Here's the current setup and challenges:

  • Rails Application: This acts as the client sending prediction requests to TorchServe.
  • TorchServe Server: Running on an on-prem server with 4 GPUs.
  • Model Complexity: Due to stable diffusion processing, each request takes about 30 seconds.

I'm looking for insights or guidance on the following:

  1. Native Asynchronous Support: Does TorchServe natively support asynchronous request handling? If so, how can it be configured?
  2. Queue Management: If TorchServe does not support this natively, what are the best practices for implementing a queue system on the server side to handle requests asynchronously?
  3. Client-Side Implementation: Tips for managing asynchronous communication in the Rails application. Should I implement a polling mechanism, or are there better approaches?
  4. Resource Management: How to effectively utilize the 4 GPUs in an asynchronous setup to ensure optimal processing and reduced wait times for clients.

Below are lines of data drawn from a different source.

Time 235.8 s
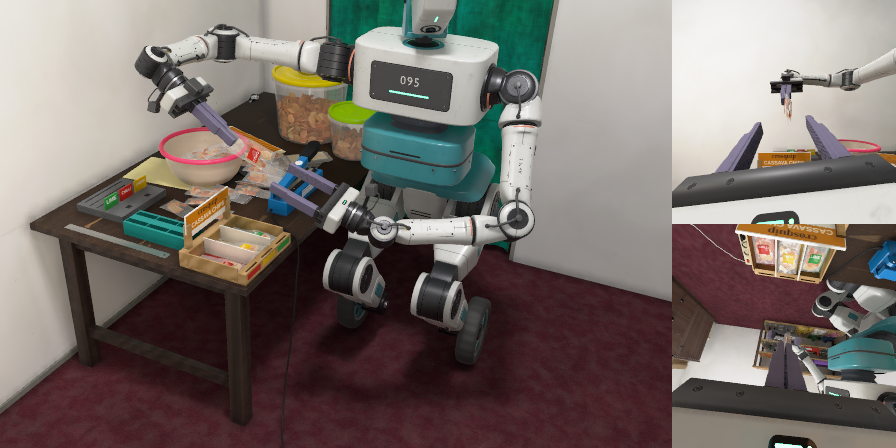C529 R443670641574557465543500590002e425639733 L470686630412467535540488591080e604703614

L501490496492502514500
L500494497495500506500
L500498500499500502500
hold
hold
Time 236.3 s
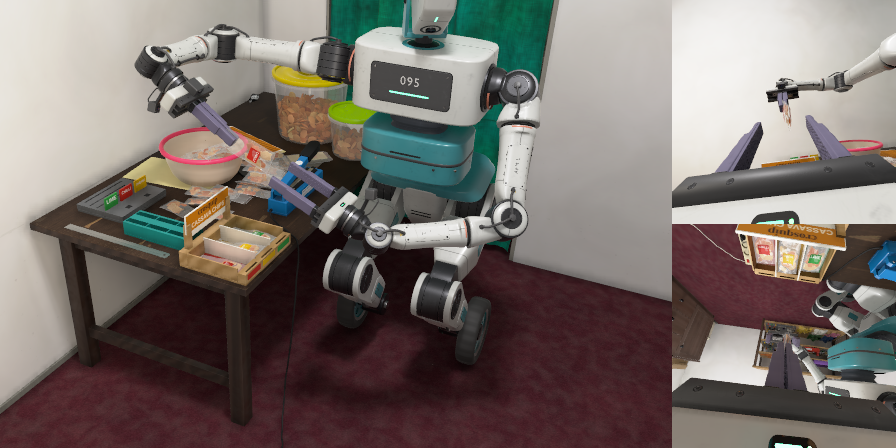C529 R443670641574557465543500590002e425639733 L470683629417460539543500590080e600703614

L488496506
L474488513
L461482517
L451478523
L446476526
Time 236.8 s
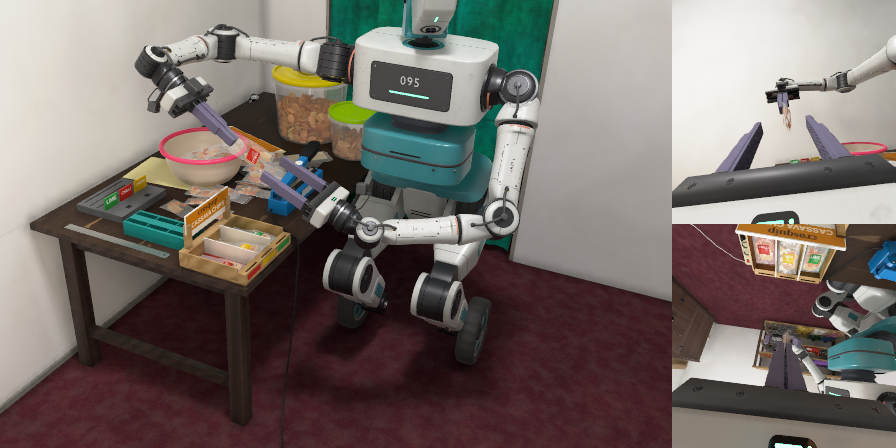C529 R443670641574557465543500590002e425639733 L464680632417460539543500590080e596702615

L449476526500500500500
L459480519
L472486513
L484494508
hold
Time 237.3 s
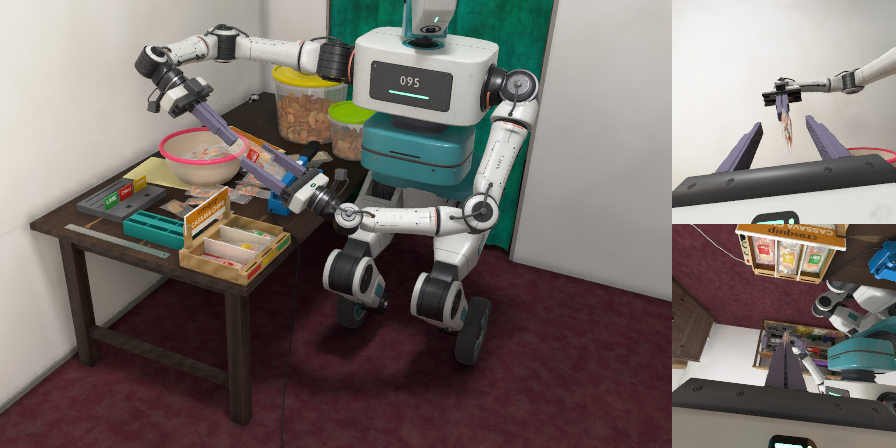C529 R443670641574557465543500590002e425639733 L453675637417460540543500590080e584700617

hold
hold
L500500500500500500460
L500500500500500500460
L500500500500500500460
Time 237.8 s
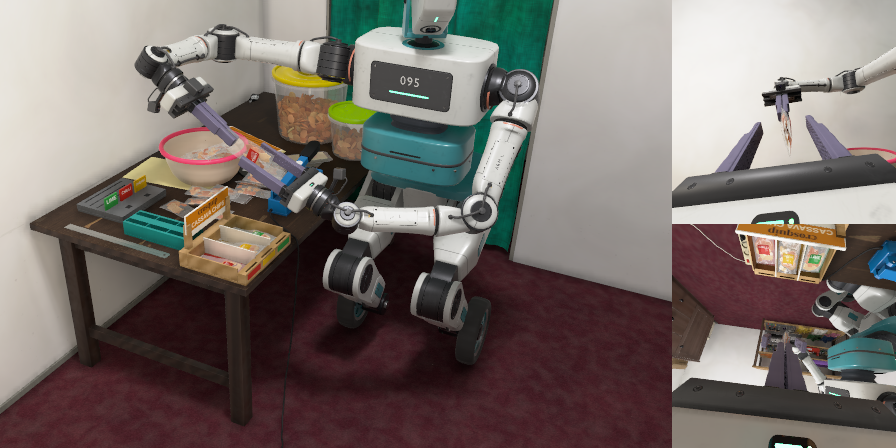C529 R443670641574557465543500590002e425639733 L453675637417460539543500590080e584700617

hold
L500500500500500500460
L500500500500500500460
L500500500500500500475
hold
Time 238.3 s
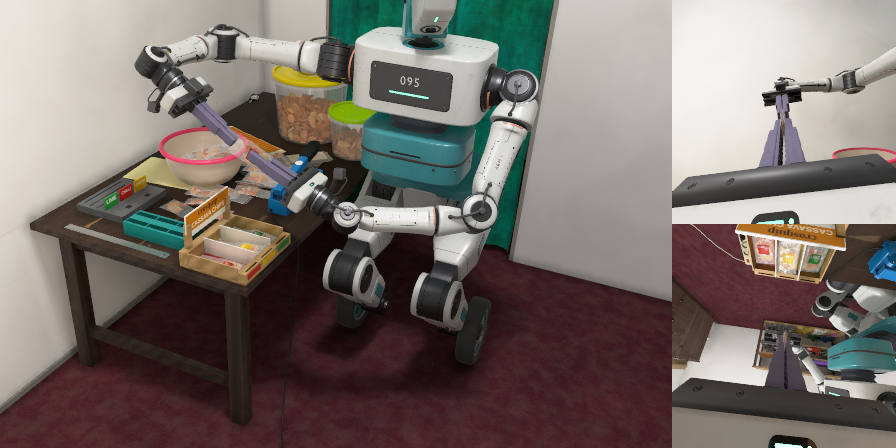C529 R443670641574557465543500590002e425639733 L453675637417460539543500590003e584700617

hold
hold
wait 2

Any advice, experiences, or pointers to relevant documentation would be greatly appreciated. I'm aiming to make this process as efficient and scalable as possible, considering the high latency of each inference job.

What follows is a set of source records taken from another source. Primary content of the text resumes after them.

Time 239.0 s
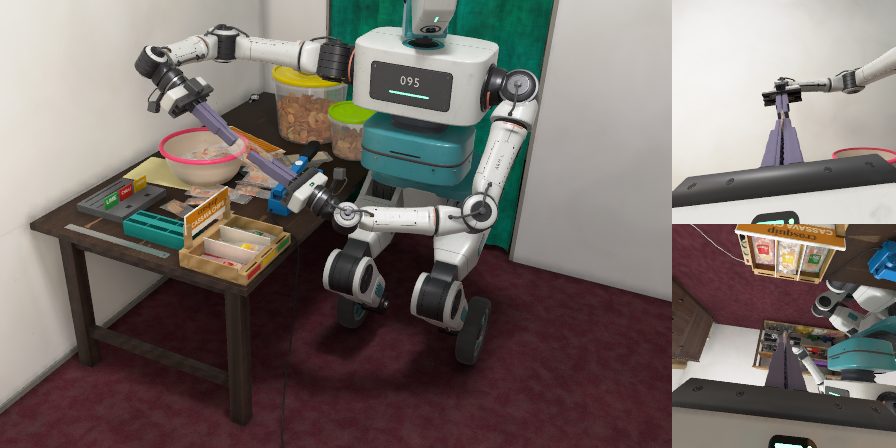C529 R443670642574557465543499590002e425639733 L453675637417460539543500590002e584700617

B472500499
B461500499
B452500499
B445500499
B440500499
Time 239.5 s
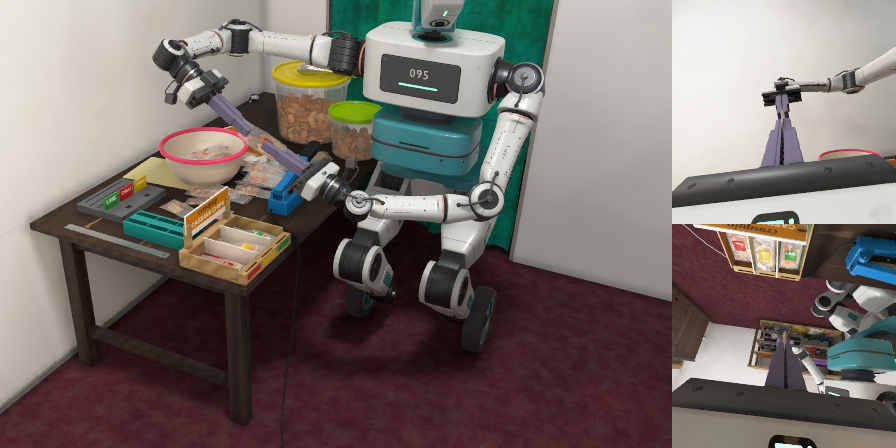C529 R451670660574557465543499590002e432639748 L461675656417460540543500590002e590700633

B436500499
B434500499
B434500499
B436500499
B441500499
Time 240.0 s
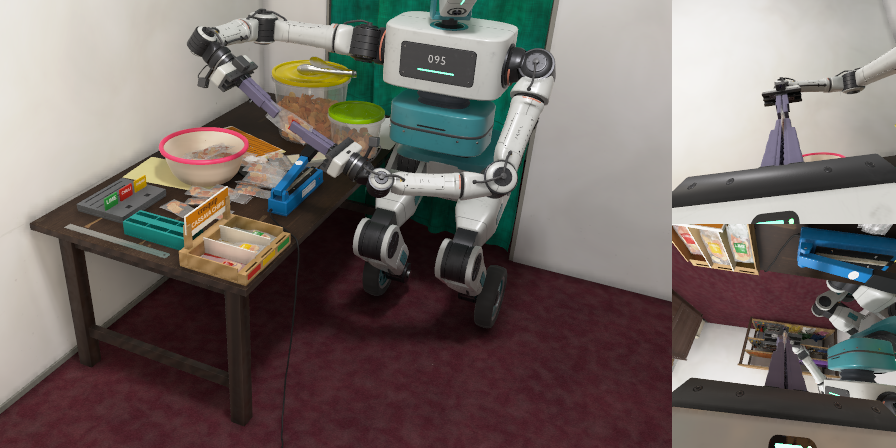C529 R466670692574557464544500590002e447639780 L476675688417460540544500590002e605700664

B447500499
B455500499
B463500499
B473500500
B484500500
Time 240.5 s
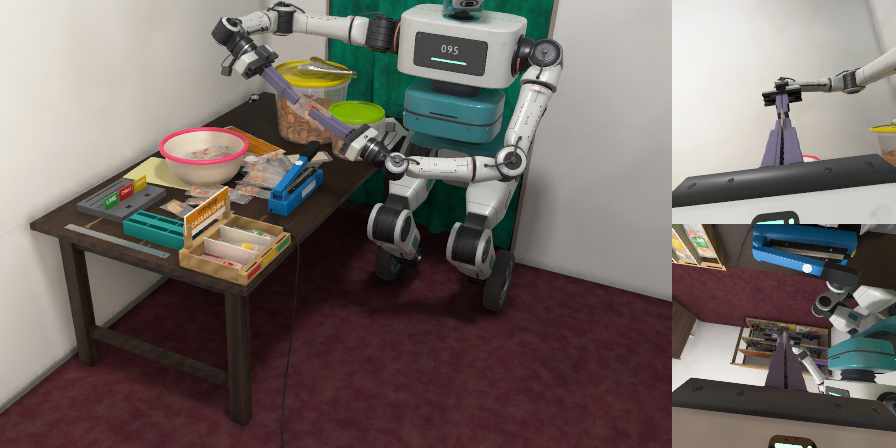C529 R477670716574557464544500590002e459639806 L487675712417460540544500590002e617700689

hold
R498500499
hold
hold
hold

Thank you in advance for your help!

1

There are 1 answers

0
VonC On

pytorch/serve issue 544 suggests some form of asynchronous request handling should be supported, through batching and setting up a larger job queue.

# TorchServe configuration example
max_batch_delay=5000
max_workers=8

But this question illustrates python's multiprocessing is not helping much.

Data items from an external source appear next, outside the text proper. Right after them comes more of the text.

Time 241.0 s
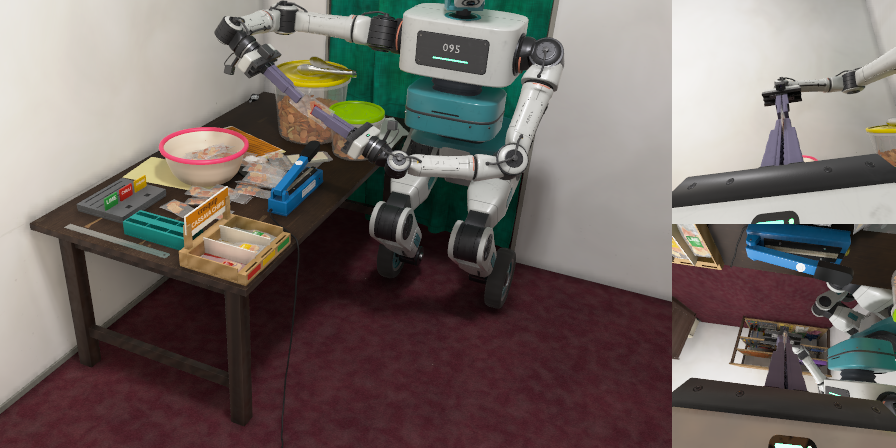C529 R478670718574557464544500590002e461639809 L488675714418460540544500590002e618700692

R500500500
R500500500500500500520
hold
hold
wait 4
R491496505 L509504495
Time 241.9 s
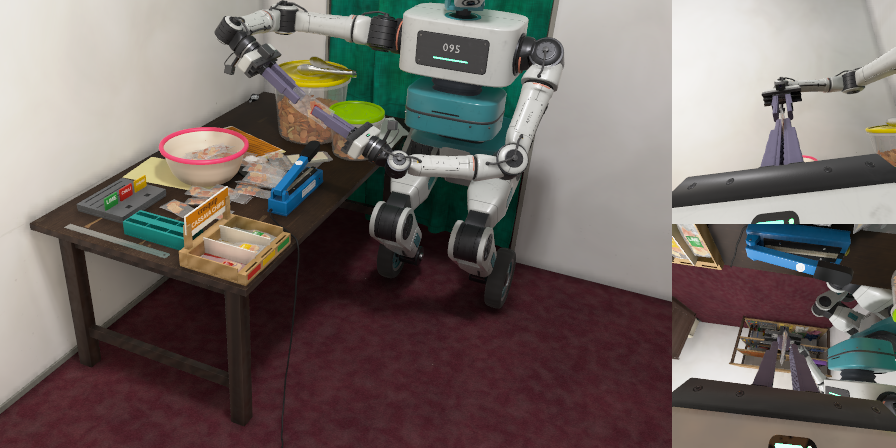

So you might consider implementing a custom queue system. Tools like Redis (sudo apt-get install redis-server) can be used for managing the job queue.

The client-side (Rails application) would enqueues an inference request into the Redis queue.

# Rails application - Enqueue a job
require 'redis'
require 'json'

def enqueue_job(data)
    redis = Redis.new(host: "localhost", port: 6379, db: 0)
    job_id = SecureRandom.uuid
    job_data = { job_id: job_id, data: data }.to_json
    redis.rpush('torchserve_queue', job_data)
    job_id
end

The server-side (Worker processing jobs), as a separate worker process, would continuously monitor the Redis queue and process new jobs.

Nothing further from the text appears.